The dream that never died

Sen. Edward M. Kennedy at the 1980 Democratic National Convention.

Sen. Edward M. Kennedy at the 1980 Democratic National Convention.

The first presidential vote I ever cast was for Sen. Edward M. Kennedy in the 1980 Kentucky Democratic primary. In doing so, I was sailing against the wind. It was the beginning of a conservative era, and my generation was more conservative than most.

Under Jimmy Carter, the Democratic Party had moved to the right, and Carter’s presidency was to give way to that of the arch-conservative Republican Ronald Reagan.

Nearly 20 years later, it was another conservative Democratic president, Bill Clinton, who announced that the “era of big government is over.” This was the same president who ended welfare as we had known it, reduced the size of the federal government and had the first federal budget surplus since 1968.

How could Clinton have known that a Republican president, George W. Bush, would revive big government, and that his successor, Democrat Barack Obama, would be given a mandate to create the most activist liberal government since that of Lyndon Baines Johnson in the late 1960s?

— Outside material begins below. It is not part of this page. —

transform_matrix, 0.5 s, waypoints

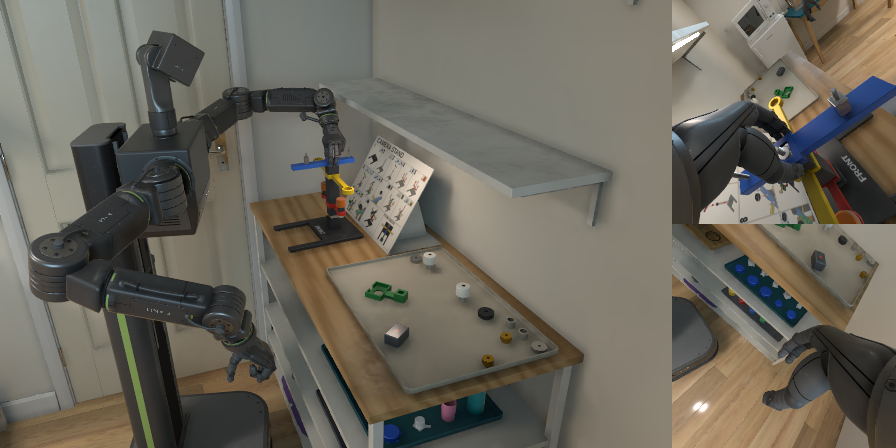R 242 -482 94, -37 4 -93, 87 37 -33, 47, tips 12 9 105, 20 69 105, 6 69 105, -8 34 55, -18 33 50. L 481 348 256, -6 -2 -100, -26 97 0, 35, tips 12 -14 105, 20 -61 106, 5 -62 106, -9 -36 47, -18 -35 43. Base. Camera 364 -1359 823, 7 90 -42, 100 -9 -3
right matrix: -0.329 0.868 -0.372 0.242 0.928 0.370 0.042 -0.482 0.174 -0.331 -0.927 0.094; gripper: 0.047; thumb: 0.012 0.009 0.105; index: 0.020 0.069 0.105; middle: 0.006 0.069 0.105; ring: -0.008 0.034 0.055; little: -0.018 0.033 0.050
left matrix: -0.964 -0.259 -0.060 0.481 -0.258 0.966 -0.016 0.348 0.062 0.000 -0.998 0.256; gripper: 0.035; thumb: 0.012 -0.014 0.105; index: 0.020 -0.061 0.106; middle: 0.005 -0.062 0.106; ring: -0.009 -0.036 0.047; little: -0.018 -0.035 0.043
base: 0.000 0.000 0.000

As an 19-year-old college student, watching Kennedy’s concession speech on TV that night of the Democratic National Convention in New York, I was inspired, as many were. Kennedy’s speech admitted that many of his ideas had fallen out of fashion — commitment to the poor, to working people, to the environment, to the goal of universal health care, to the idea that government can play an active role in reviving the economy and creating a more just and prosperous society.

I made a poster for my bedroom with a newspaper photo of Kennedy and words from his speech, in which he quoted Tennyson and promised that “the dream shall never die.” Those words gave me goose bumps when I heard him deliver them in that great baritone voice.

“The commitment I seek is not to outworn views but to old values that will never wear out,” Kennedy said. “Programs may sometimes become obsolete, but the ideal of fairness always endures. Circumstances may change, but the work of compassion must continue. It is surely correct that we cannot solve problems by throwing money at them, but it is also correct that we dare not throw out our national problems onto a scrap heap of inattention and indifference.”

Nearly three decades later, Kennedy’s kind of liberalism is again finding favor. Public opinion polls that show that people in their 20s especially are overwhelmingly progressive, even if they are more conservative than their parents on a few issues, such as abortion.

After 30 years in the wilderness, the Democratic Party seems to have, in Kennedy’s words, found its “faith again.”

The senator ended his 1980 convention speech by saying, “For all those whose cares have been our concern, the work goes on, the cause endures, the hope still lives, and the dream shall never die.”

I’m glad he lived long enough to see his causes once again become the causes of the the Democratic Party and the majority of the American people. And Kennedy deserves credit for doing the lion’s share of the work to keep hope alive during all those years when liberals were in the minority, even within his own party.

Senator Kennedy has gone to his eternal rest. But his “dream shall never die.” It is, in fact, the American Dream of a better society for all our people.